I did think I'd be well into integrating with Flexspin's FAT filesystem by now but alas I've not even touched that beyond checking that the #ifdef switch works for flipped back and forth with the SPI based driver.
It's funny, I get bogged down and too tired to concentrate from the myriad of ideas and options popping up as I go. I enjoy the puzzle too much I suspect. Never getting to the end.
In this case, maybe best to just focus on one piece at a time until it works. Eg. single sector reads, then single sector writes, then try multi-reads etc.
I can't help myself. I want to optimise as I go. It's all good. I'm much happier that I've put the time in to tests the options. Learnt behaviours of the hardware.
Gotta write this one down! I've bumped into some really specific bug in one of my methods ...
CMD17 "single block read" fails to wait on a WAITSE1 instruction on every fourth block of the SD card, offset +2 (eg: block 2, block 6, block 10, ...). Moving the WAITSE1 out of Fcache fixes it, changing it to a WAITSE2 fixes it, and changing the call path also makes it go away. All of these are fully repeatable.
I can't see any change in behaviour coming from the SD card with the different block numbers, and indeed a different SD card makes no diff either. Err, I didn't look at the scope close enough. Changing to an SD card with longer block latency fails on all block numbers. So latency is a factor I guess ... WAITSE2 still fixes it in this situation.
I've done compares of the compiled binaries with the only diff being these two instructions ... and their encoding checks out.
This is buggy:
setse1 #0b001<<6 | PIN_CLK // trigger on rising edge
waitse1 // wait for clocking to complete
This is fine:
setse2 #0b001<<6 | PIN_CLK // trigger on rising edge
waitse2 // wait for clocking to complete
Well that sounds curious. My best guess would be that there's a hazard between SETSEx and WAITSEx, so if SE1 was previously set, it might not get unset fast enough. Though that doesn't track with the regular pattern... Does putting a NOP inbetween work? What is the previous SE1?
@Wuerfel_21 said:
Well that sounds curious. My best guess would be that there's a hazard between SETSEx and WAITSEx, so if SE1 was previously set, it might not get unset fast enough. Though that doesn't track with the regular pattern... Does putting a NOP inbetween work?
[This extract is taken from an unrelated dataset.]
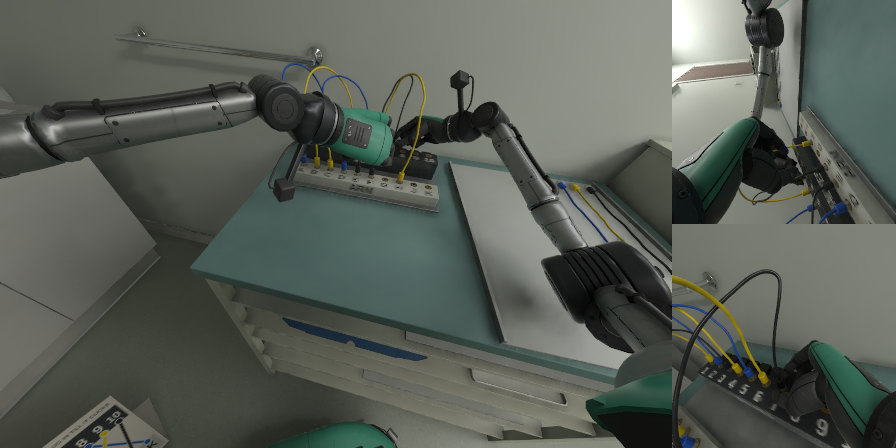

What is the previous SE1?
Tried that and also uses of POLLSE1. No effect.
PS: Here's a fuller snippet of the offending code:
fltl #PIN_CLK
wrpin mclk, #PIN_CLK // revert to regular clock gen
wxpin mclkr, #PIN_CLK
// start-bit found, now read the data block
xinit mleadin, #0 // lead-in delay from here at sysclock/1
setq mnco // streamer transfer rate (takes effect with buffered command below)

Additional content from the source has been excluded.